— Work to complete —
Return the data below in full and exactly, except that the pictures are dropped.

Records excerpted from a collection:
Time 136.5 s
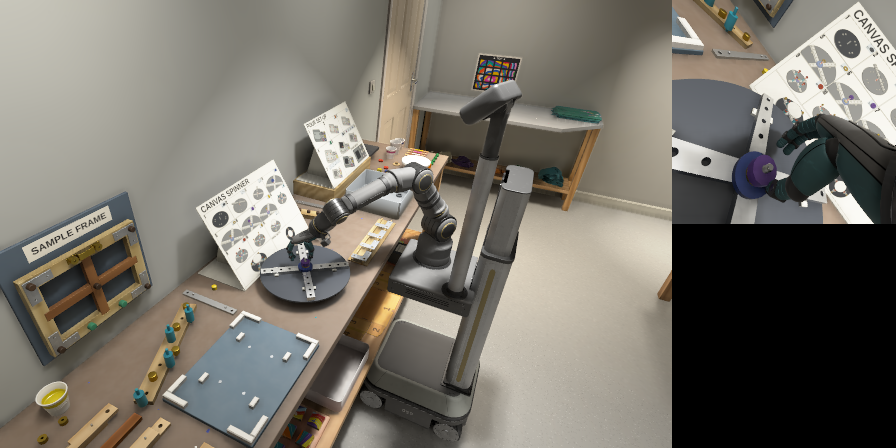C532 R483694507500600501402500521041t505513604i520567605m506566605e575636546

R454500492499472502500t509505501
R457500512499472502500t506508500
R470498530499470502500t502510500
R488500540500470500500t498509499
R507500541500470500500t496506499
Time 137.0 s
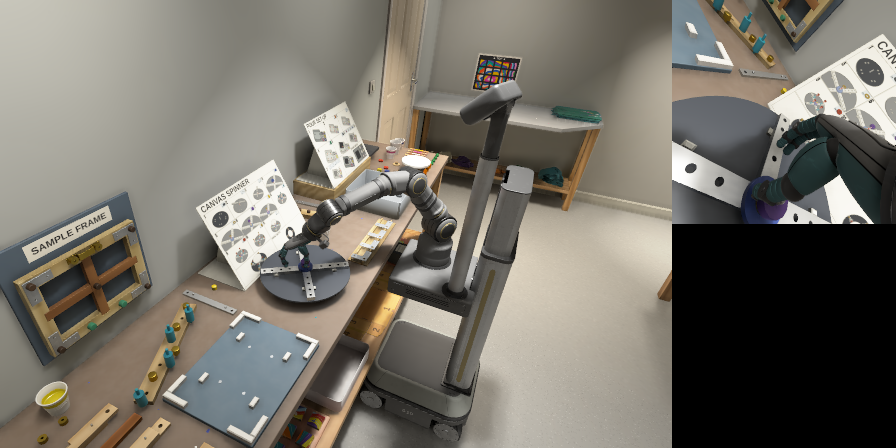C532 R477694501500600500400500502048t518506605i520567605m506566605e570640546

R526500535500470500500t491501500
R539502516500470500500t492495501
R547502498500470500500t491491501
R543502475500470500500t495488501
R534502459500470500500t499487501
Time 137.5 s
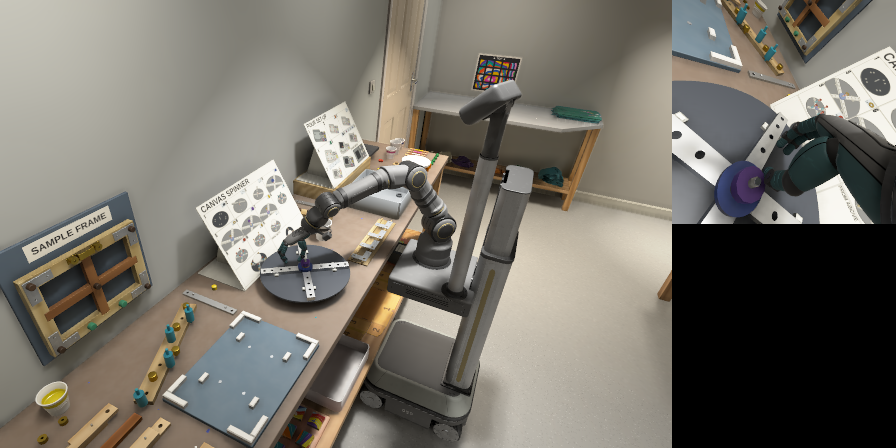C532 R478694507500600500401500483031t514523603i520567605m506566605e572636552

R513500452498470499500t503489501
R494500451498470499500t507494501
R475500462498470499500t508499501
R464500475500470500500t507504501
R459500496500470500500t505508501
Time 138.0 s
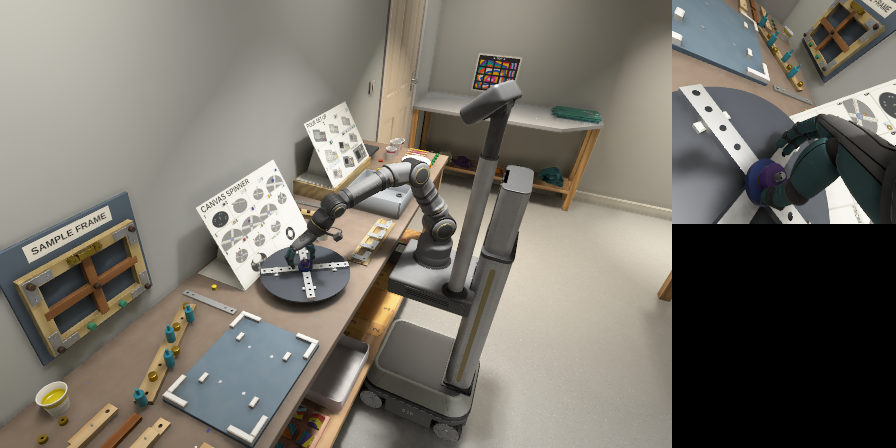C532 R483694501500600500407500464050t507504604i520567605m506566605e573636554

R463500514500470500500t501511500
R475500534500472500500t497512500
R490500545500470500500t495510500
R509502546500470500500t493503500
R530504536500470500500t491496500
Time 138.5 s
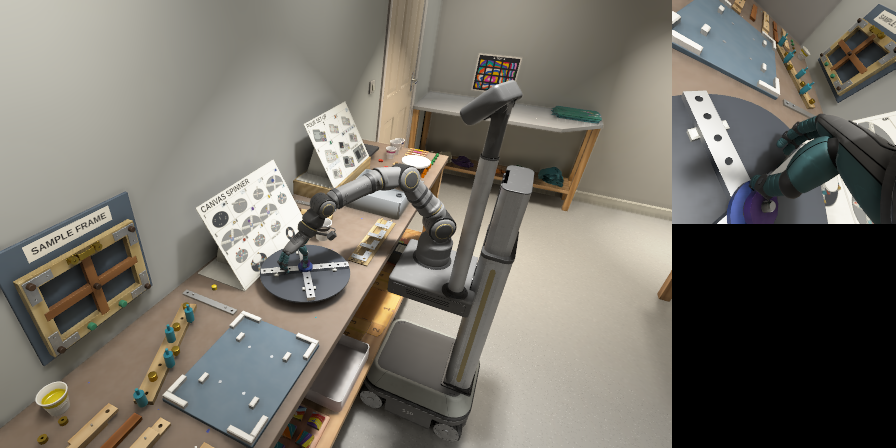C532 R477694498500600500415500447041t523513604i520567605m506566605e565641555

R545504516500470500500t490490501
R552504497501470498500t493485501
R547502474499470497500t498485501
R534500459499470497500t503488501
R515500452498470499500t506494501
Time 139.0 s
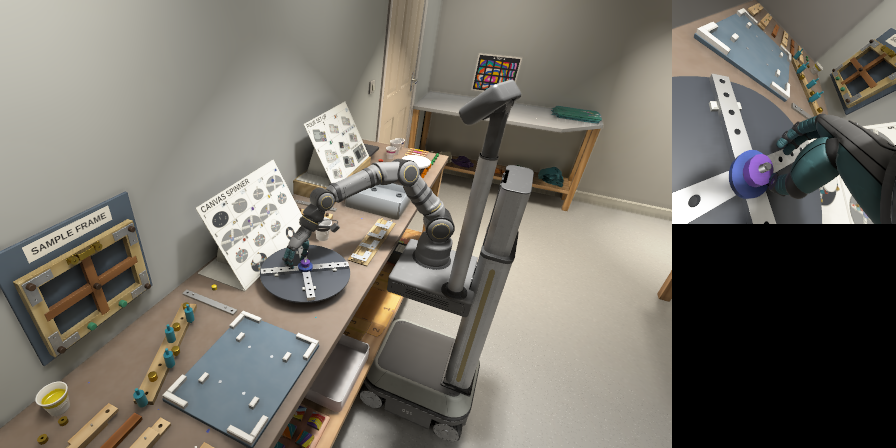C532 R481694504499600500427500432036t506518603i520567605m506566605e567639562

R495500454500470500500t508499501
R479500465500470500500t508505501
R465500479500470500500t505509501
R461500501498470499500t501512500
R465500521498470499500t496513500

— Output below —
Time 136.5 s
C532 R483694507500600501402500521041t505513604i520567605m506566605e575636546

R454500492499472502500t509505501
R457500512499472502500t506508500
R470498530499470502500t502510500
R488500540500470500500t498509499
R507500541500470500500t496506499
Time 137.0 s
C532 R477694501500600500400500502048t518506605i520567605m506566605e570640546

R526500535500470500500t491501500
R539502516500470500500t492495501
R547502498500470500500t491491501
R543502475500470500500t495488501
R534502459500470500500t499487501
Time 137.5 s
C532 R478694507500600500401500483031t514523603i520567605m506566605e572636552

R513500452498470499500t503489501
R494500451498470499500t507494501
R475500462498470499500t508499501
R464500475500470500500t507504501
R459500496500470500500t505508501
Time 138.0 s
C532 R483694501500600500407500464050t507504604i520567605m506566605e573636554

R463500514500470500500t501511500
R475500534500472500500t497512500
R490500545500470500500t495510500
R509502546500470500500t493503500
R530504536500470500500t491496500
Time 138.5 s
C532 R477694498500600500415500447041t523513604i520567605m506566605e565641555

R545504516500470500500t490490501
R552504497501470498500t493485501
R547502474499470497500t498485501
R534500459499470497500t503488501
R515500452498470499500t506494501
Time 139.0 s
C532 R481694504499600500427500432036t506518603i520567605m506566605e567639562

R495500454500470500500t508499501
R479500465500470500500t508505501
R465500479500470500500t505509501
R461500501498470499500t501512500
R465500521498470499500t496513500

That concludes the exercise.